U.S. v. Hughes(continued) The defendant made admissions and offered to produce the requested tapes and DVDs. When further asked to sign a consent to search form, the defendant asked what would happen if he refused. M.S.P. responded that, regardless of whether he consented, M.S.P. was “probably” going to take the items with them. Following this exchange, the defendant signed the consent. The defendant was subsequently handcuffed and involuntarily committed.
U.S. v. Hughes(continued) The defendant moved to suppress the evidence, claiming that he had been subjected to a custodial interrogation without the benefit of Miranda warnings, that M.S.P. had exploited his mental condition and had coerced his consent to the search. His motions were denied.
U.S. v. Hughes(continued) Held on Appeal: Analyzing the objective circumstances of the interrogation, including the familiar or at least neutral surroundings, the number of LEOs, the degree of physical restraint and the duration and character of the interview, the Court found that the question of whether the defendant was in custody at the time of the “knock and talk” was “admittedly close” but upheld the district court’s factual findings against custody.
U.S. v. Hughes(continued) Under the totality of the circumstances, the defendant's statements were not involuntary. There is no evidence to suggest that law enforcement exploited his mental or emotional fragility. There were no inducements or threats. Nothing was done or said to lead the defendant to believe that his continued stay at home was contingent upon his cooperation with the investigation.
U.S. v. Hughes(continued) Evidence found on the defendant's laptop computers was admissible pursuant to the inevitable discovery doctrine. The court declined to address the claim that the consent to search was involuntary, instead finding that there was probable cause for a search warrant and stating that “this is a classic case for application of the inevitable discovery doctrine.”

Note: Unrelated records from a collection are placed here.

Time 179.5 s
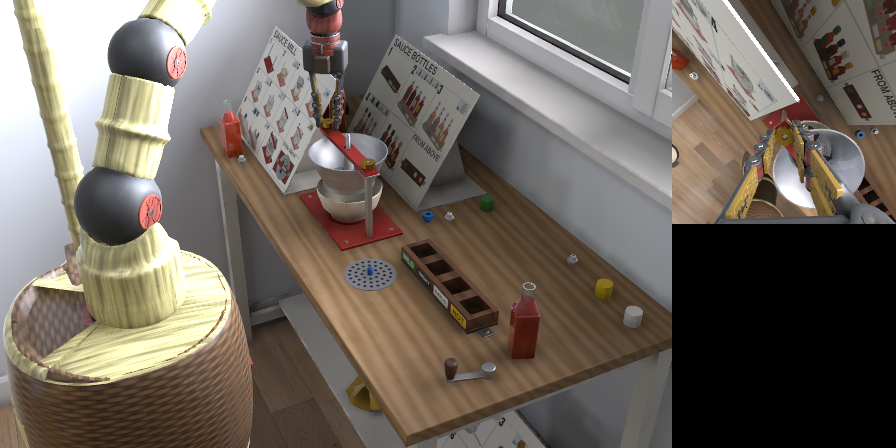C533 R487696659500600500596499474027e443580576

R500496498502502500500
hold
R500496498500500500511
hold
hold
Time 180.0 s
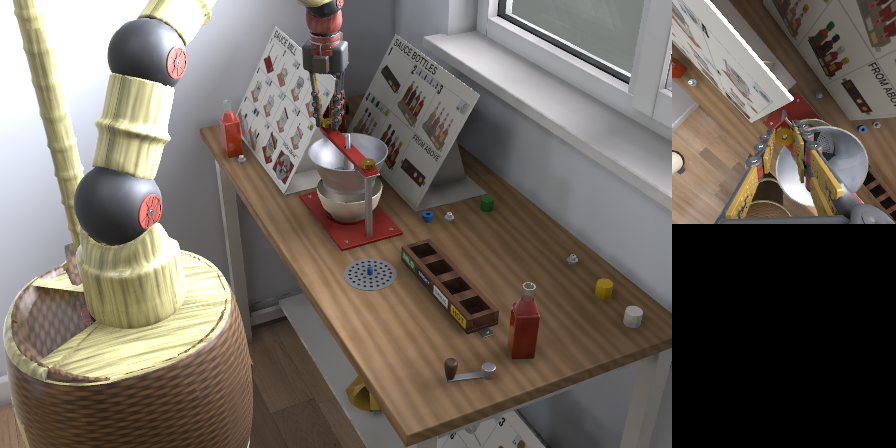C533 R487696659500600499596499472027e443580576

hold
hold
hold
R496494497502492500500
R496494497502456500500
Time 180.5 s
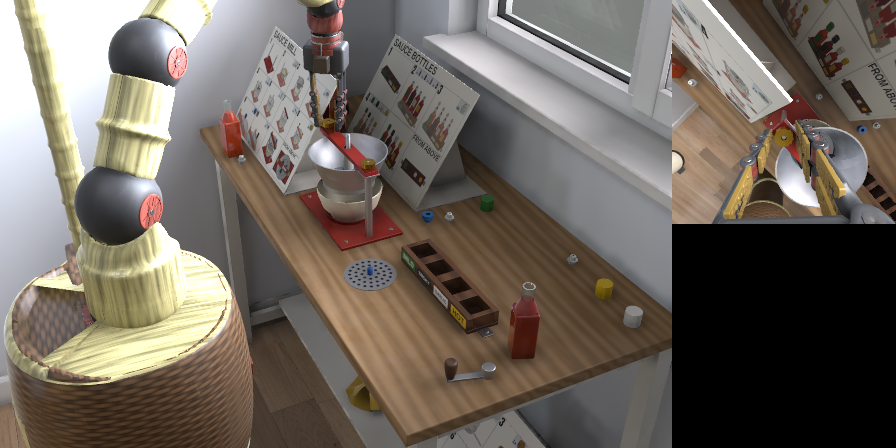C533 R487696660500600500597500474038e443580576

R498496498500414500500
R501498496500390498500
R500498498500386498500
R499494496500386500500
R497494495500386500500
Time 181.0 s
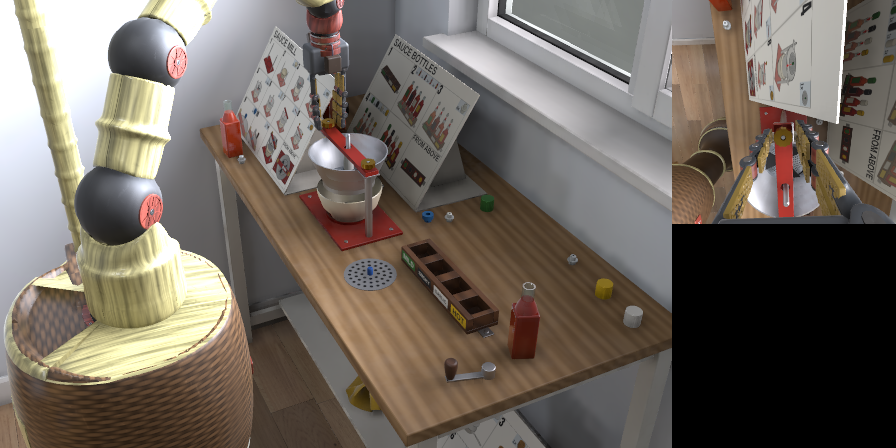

U.S. v. Reynolds---F.3d---, 2011 WL 1844220, C.A. 1 (Me.), May 17, 2011 Pertinent Facts: LEOs responded to a residence upon an individual’s request to have the defendant removed. The complainant advised LEOs that the defendant had two unloaded firearms in her possession. LEOs entered the building with the complainant’s consent and proceeded with guns drawn to the defendant’s bedroom.
U.S. v. Reynolds(continued) The LEOs knocked on the door and were told by the defendant to come in. One LEO asked the defendant if she had any guns, to which she answered “Yes” and pointed to the headboard. Two guns were then found in a compartment in the headboard.
U.S. v. Reynolds(continued) The defendant was ultimately charged with possessing two firearms after having been committed to a mental institution and possessing a firearm with an obliterated serial number. The defendant moved, inter alia, to suppress the evidence, claiming that she had not consented to the search of the headboard. Rather, she had merely affirmed the existence of the firearms. Her motion was denied.
U.S. v. Reynolds(continued) Held on Appeal: Implied Consent: “By pointing to the headboard in response to the officer’s question asking whether Reynolds had any weapons, Reynolds demonstrated that she knew the officer intended to find the firearms.”
U.S. v. Reynolds(continued) Voluntariness: “[U]pon consideration of the totality of the circumstances, there was no showing that Reynolds’ will was overborne by overtly coercive police conduct.” No evidence was presented that defendant was mentally incompetent when she gave consent to search to the officers. Mental illness is one factor of many a court must consider in evaluating the voluntariness of a statement.